Supply chains are part of a small family of invisible elements we humans rely upon daily. Like its relatives, electricity and telephony, we only notice it when something goes wrong. The Covid pandemic hit global supply chains hard. Images of the ‘Ever Given’ container vessel stuck in the Suez Canal have come to symbolise a problem discussed at the highest levels of government.
Now, our leaders must now consider issues such as speed of recovery and fail-safes and calculate the economic impact of inaction. Topics such as risk management, optimisation, and near-shoring have shot in prominence to the top of boardroom agendas, states Vibhu Kapoor, Regional Vice President -Middle East, Africa & India, Epicor, in this exclusive Opinion Piece.
According to a report by KPMG from Q3-2021, at the height of the crisis, food retailers and FMCG businesses in the United Arab Emirates (UAE) were ‘struggling to continuously define optimal inventory levels.
The UAE imports 85% of its food, with much of it coming from as far afield as Brazil and the US. The report referred to plummeting customer satisfaction ratings, due to stock shortages, a lack of information about order status, and expected delivery times.
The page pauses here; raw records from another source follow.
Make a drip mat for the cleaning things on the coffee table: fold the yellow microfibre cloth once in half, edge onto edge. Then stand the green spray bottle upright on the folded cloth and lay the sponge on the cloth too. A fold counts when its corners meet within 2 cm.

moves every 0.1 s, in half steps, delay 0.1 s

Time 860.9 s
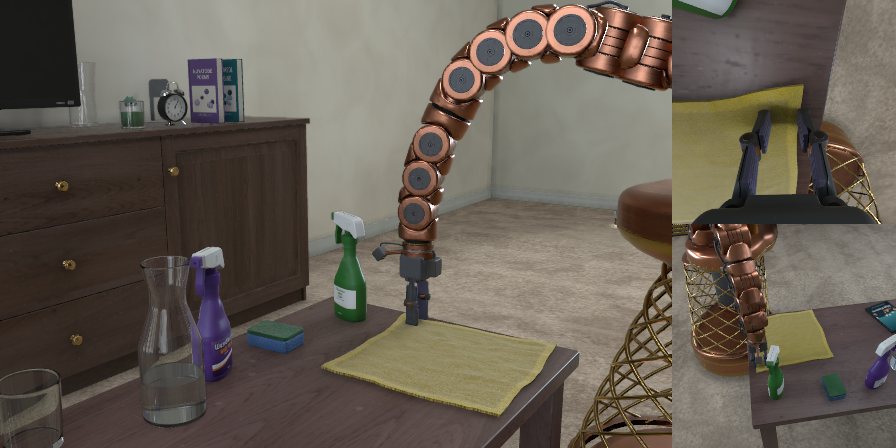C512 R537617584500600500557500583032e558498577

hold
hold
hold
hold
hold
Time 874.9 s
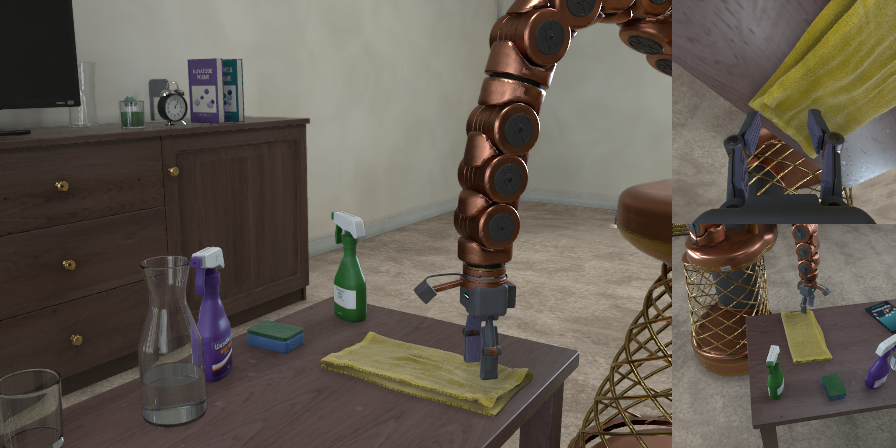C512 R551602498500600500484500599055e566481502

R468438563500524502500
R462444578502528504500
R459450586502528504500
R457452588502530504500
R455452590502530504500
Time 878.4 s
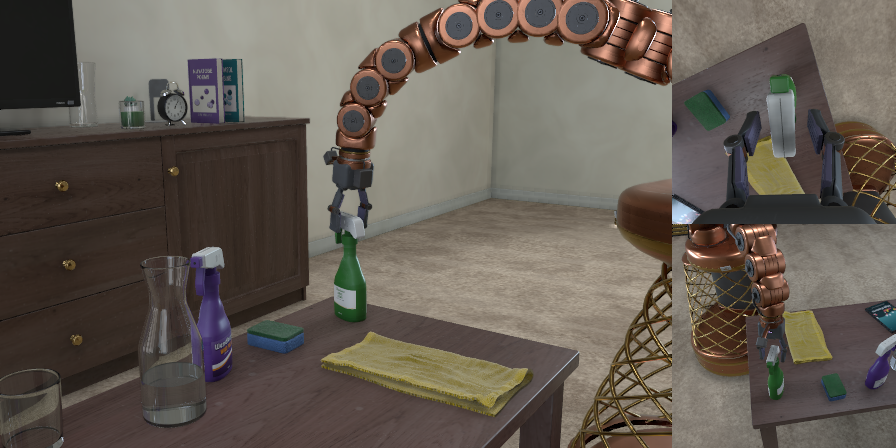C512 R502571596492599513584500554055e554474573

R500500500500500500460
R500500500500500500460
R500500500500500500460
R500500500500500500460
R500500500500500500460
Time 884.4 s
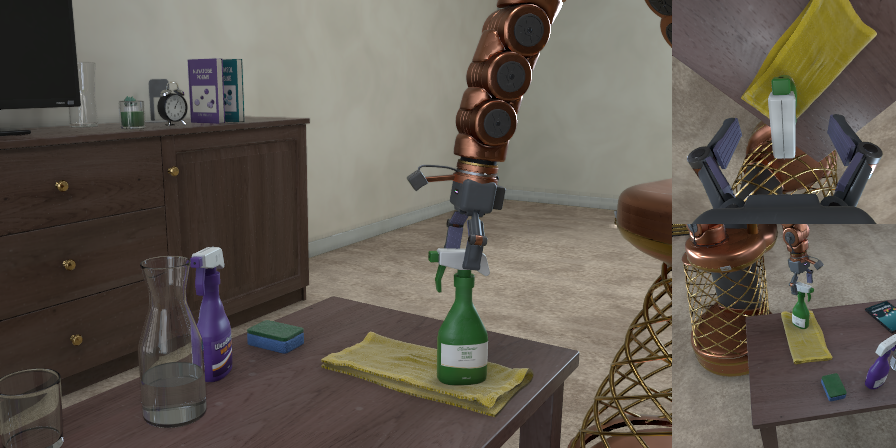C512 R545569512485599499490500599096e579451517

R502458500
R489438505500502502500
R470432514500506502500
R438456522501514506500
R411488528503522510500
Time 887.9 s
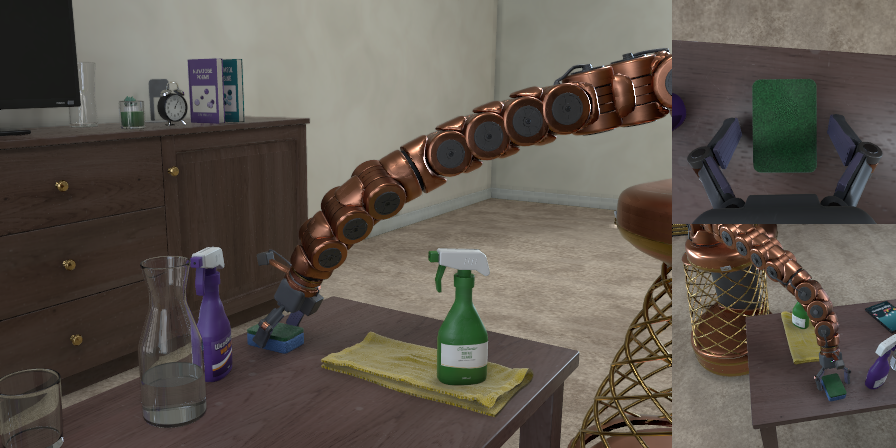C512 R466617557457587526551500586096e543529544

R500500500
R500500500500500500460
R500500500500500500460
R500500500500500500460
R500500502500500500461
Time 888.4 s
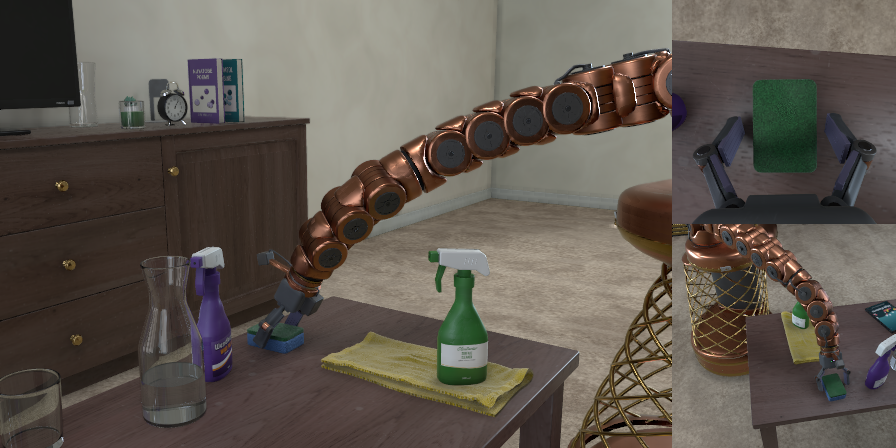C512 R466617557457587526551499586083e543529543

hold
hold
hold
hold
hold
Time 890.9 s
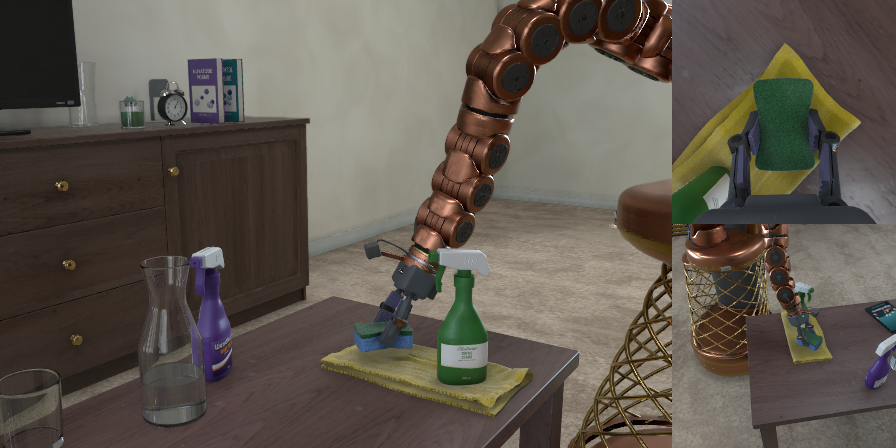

The modernisation of supply chains remains critical to economic recovery and ongoing growth. The UAE Minister of State for Foreign Trade said in January 2023 at the annual World Economic Forum conference in Davos, Switzerland. Apart from the core existing problem — that the capacity, availability, and reliability of labour, warehouses, ports, shipping containers, and the ships themselves simply cannot keep pace with consumer demand — an exacerbating element has arisen. Sustainability.
Egypt’s COP27 and the UAE’s COP28 place the region in plain view of the world. While these 13-day summits are not the only reason for concern over the sustainability of supply chains, they are a significant one.
Manufacturers, step forward
Ernst & Young (EY) recently reported that more than 90% of the average organisation’s greenhouse gas emissions, and up to 70% of its operating costs, are attributed to supply chains. Addressing this, the report rightly pointed out, will be central to making good on environmental, social and governance (ESG) pledges. Let us take manufacturing businesses as an example.
What we are seeing right now is a global awakening to the fact that time is running out for us to leave a habitable biosphere for future generations. We see new environmental legislation and increased consumer demand for sustainable practices. Retailers and customers are demanding to be provided with more than just basic product information on a product’s labelling.
These attitudes have given way to changing laws around the world on plastics and recyclable packaging. Manufacturers must figure out how to comply with all this and ensure the sustainability of their supply chains while remaining profitable. And they must prove that their products are also sustainably sourced as part of a move towards a circular economy.
Managing the sustainability of their supply and value chains must now occur alongside manufacturers’ other change projects such as digital transformation and the upskilling of staff. EY tells us that a third of companies have yet to come up with a business case for sustainable supply chains and almost half are facing issues when trying to measure returns on such activities.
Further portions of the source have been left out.